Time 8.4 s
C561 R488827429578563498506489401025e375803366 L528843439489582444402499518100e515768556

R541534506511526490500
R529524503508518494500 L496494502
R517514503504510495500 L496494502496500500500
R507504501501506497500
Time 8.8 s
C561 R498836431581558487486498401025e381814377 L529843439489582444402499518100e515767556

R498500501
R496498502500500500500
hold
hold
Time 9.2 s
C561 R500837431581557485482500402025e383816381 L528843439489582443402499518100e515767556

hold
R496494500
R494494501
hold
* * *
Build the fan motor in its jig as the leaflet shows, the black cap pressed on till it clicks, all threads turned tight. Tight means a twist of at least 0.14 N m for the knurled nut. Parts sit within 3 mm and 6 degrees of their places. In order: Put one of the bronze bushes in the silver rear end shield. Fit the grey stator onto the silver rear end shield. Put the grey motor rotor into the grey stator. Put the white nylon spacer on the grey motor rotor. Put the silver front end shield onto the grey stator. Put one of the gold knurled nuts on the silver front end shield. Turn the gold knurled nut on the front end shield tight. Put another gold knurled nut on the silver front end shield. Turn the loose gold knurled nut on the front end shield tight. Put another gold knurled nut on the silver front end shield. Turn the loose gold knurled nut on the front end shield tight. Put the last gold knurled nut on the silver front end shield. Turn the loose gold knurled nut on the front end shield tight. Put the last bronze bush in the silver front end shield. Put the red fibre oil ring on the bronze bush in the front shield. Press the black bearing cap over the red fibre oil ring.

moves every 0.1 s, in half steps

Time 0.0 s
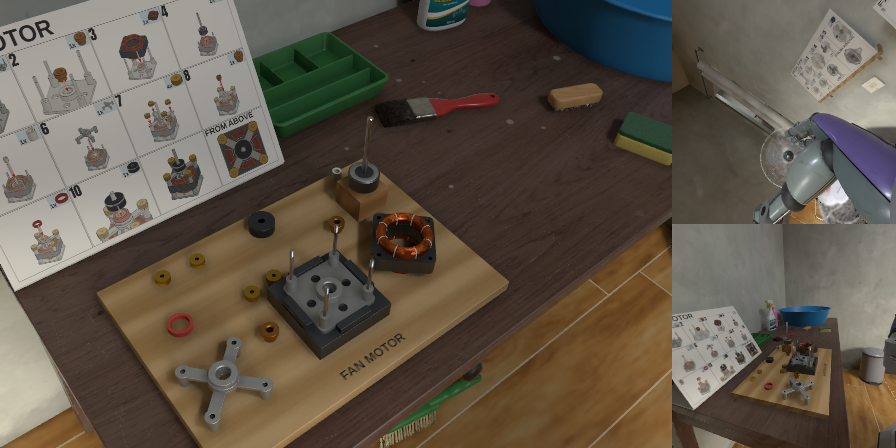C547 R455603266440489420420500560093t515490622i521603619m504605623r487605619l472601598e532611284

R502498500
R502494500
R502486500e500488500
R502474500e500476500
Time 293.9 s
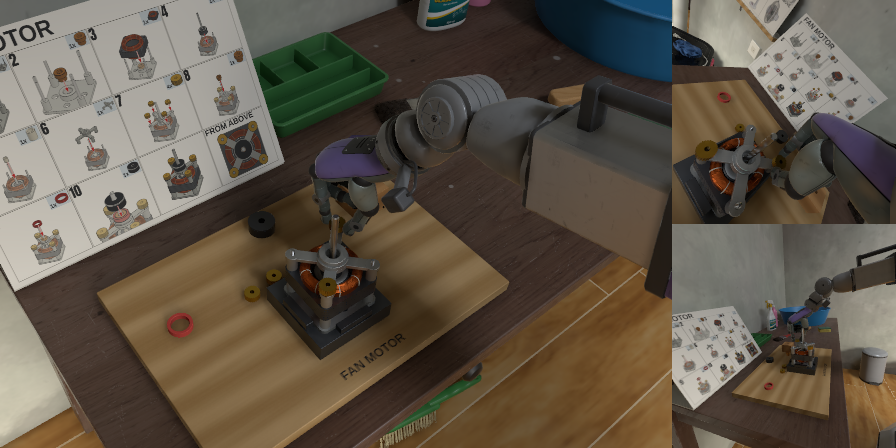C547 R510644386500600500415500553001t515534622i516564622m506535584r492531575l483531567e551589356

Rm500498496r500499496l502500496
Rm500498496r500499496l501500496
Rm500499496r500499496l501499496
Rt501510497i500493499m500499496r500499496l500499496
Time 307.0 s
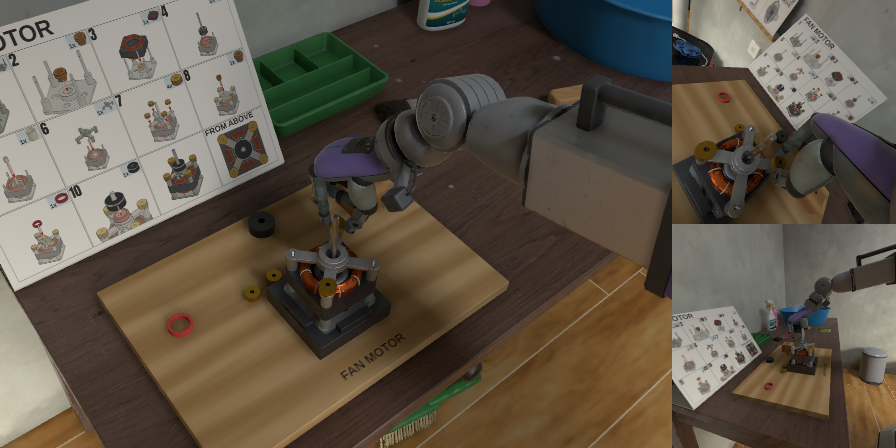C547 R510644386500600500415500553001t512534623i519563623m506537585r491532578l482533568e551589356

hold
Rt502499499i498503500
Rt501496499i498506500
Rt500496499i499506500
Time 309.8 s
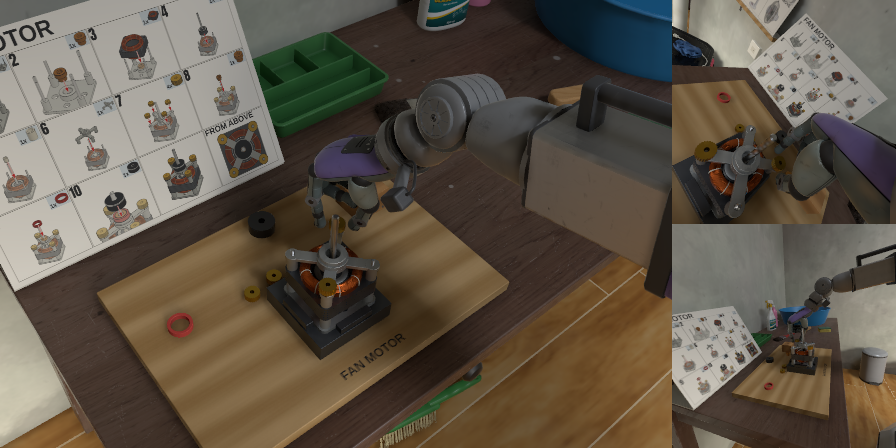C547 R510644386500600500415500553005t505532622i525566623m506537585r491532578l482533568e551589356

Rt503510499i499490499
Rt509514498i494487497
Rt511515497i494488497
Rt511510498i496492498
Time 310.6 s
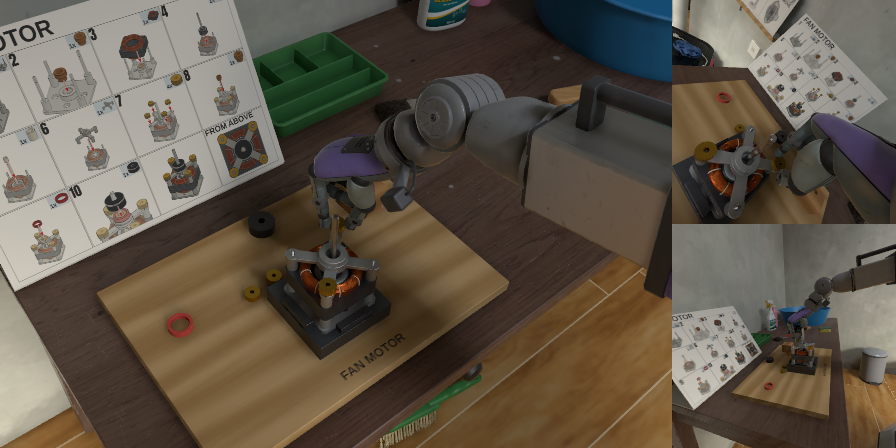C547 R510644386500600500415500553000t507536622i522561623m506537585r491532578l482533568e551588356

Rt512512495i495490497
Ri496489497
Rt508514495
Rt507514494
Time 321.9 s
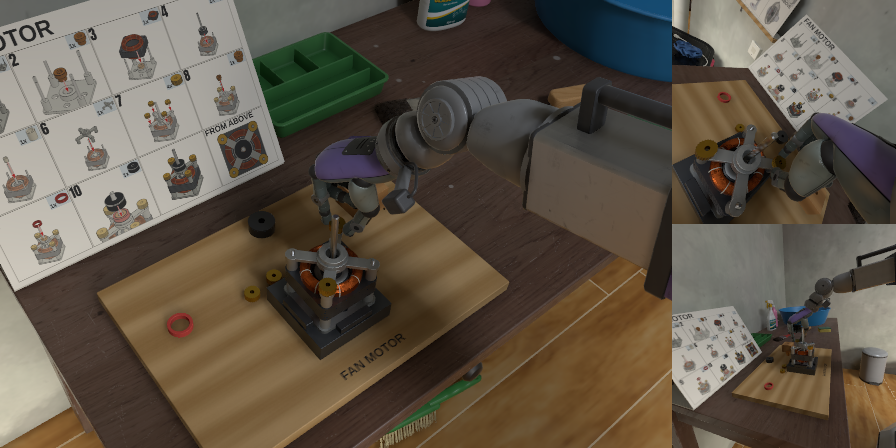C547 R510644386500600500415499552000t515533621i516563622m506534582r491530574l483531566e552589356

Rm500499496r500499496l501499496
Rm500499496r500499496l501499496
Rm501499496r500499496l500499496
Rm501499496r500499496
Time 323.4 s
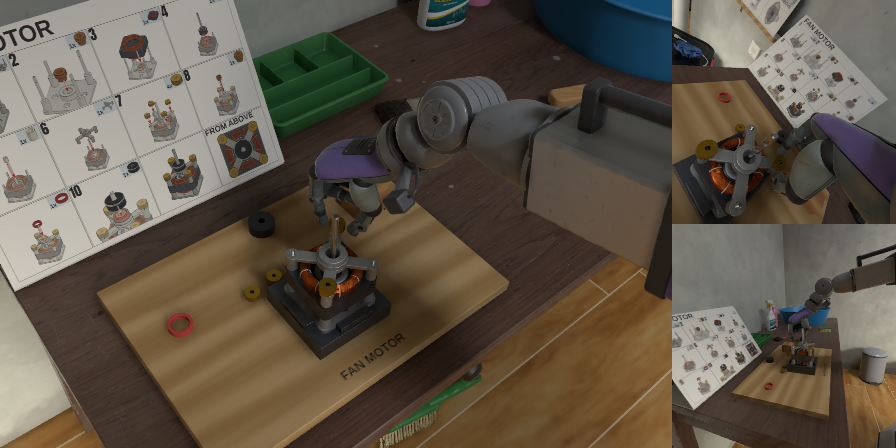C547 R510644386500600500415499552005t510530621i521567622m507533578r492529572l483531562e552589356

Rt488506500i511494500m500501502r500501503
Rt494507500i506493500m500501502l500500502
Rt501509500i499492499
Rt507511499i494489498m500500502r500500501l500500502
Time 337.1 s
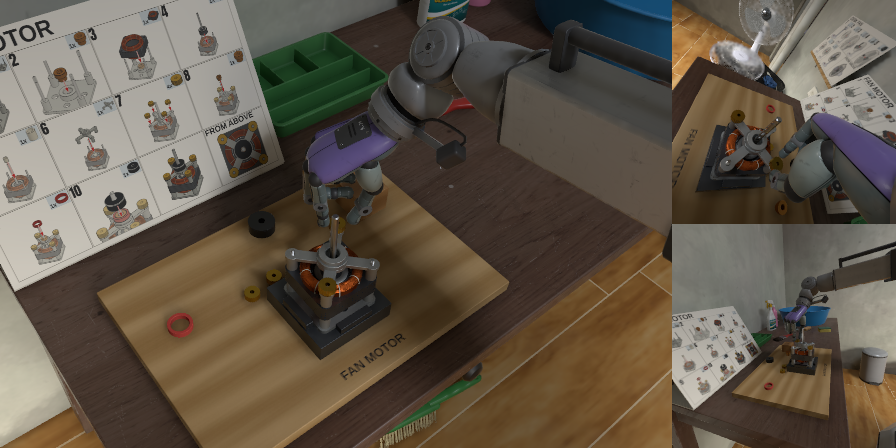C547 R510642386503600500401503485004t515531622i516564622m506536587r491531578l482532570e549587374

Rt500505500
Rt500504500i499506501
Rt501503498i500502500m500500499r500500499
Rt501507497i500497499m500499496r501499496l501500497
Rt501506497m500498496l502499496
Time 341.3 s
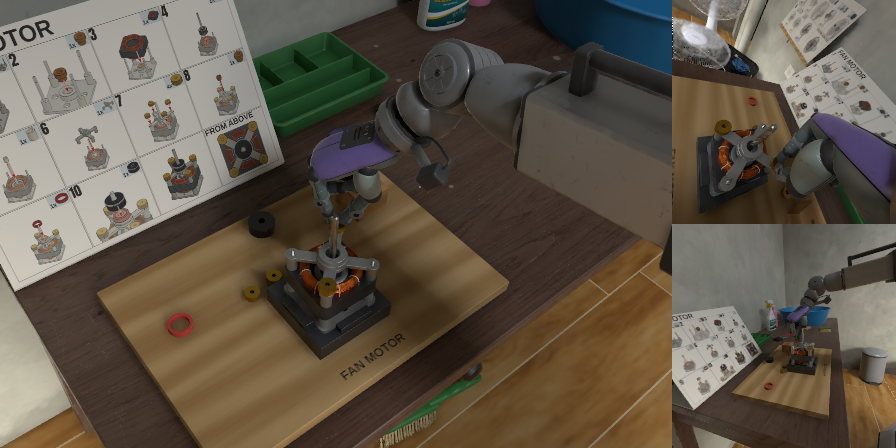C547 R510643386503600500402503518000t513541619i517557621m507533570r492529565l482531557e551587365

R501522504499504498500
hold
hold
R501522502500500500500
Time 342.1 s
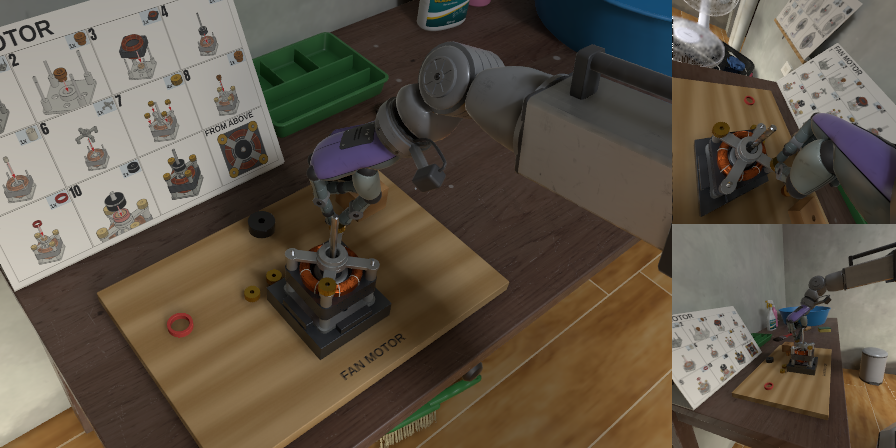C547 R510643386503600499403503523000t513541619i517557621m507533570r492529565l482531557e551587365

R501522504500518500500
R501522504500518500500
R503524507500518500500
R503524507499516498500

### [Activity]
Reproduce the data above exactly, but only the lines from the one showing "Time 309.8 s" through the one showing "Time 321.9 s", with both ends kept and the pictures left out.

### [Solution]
Time 309.8 s
C547 R510644386500600500415500553005t505532622i525566623m506537585r491532578l482533568e551589356

Rt503510499i499490499
Rt509514498i494487497
Rt511515497i494488497
Rt511510498i496492498
Time 310.6 s
C547 R510644386500600500415500553000t507536622i522561623m506537585r491532578l482533568e551588356

Rt512512495i495490497
Ri496489497
Rt508514495
Rt507514494
Time 321.9 s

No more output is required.